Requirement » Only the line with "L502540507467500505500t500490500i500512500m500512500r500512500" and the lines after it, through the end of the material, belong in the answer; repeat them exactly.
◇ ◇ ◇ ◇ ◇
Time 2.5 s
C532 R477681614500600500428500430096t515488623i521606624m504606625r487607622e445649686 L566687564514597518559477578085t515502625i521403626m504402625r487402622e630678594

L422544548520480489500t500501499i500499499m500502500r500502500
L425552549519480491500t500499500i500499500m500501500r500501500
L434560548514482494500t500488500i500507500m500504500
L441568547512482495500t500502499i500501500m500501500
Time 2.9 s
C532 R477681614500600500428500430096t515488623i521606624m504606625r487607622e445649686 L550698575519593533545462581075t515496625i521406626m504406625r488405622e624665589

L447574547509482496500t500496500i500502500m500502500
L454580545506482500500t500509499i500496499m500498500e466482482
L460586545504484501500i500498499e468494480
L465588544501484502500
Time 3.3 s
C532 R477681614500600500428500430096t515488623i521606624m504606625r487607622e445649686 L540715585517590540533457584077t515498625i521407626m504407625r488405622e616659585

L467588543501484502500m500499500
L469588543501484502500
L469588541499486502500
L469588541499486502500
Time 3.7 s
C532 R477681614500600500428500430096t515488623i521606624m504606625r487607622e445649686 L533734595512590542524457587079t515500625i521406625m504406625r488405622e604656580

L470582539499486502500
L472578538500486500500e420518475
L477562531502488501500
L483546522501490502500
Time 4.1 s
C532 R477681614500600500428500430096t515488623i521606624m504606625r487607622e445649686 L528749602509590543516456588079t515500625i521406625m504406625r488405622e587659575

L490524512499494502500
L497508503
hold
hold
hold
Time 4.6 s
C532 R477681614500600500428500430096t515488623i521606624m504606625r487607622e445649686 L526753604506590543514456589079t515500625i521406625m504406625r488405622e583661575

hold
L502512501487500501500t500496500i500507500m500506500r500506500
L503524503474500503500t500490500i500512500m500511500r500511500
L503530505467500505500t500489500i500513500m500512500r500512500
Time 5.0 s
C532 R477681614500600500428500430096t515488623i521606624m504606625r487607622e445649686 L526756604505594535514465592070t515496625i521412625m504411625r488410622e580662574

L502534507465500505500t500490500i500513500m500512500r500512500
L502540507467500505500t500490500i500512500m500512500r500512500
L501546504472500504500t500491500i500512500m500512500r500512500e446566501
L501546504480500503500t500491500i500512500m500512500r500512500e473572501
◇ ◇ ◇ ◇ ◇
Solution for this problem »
L502540507467500505500t500490500i500512500m500512500r500512500
L501546504472500504500t500491500i500512500m500512500r500512500e446566501
L501546504480500503500t500491500i500512500m500512500r500512500e473572501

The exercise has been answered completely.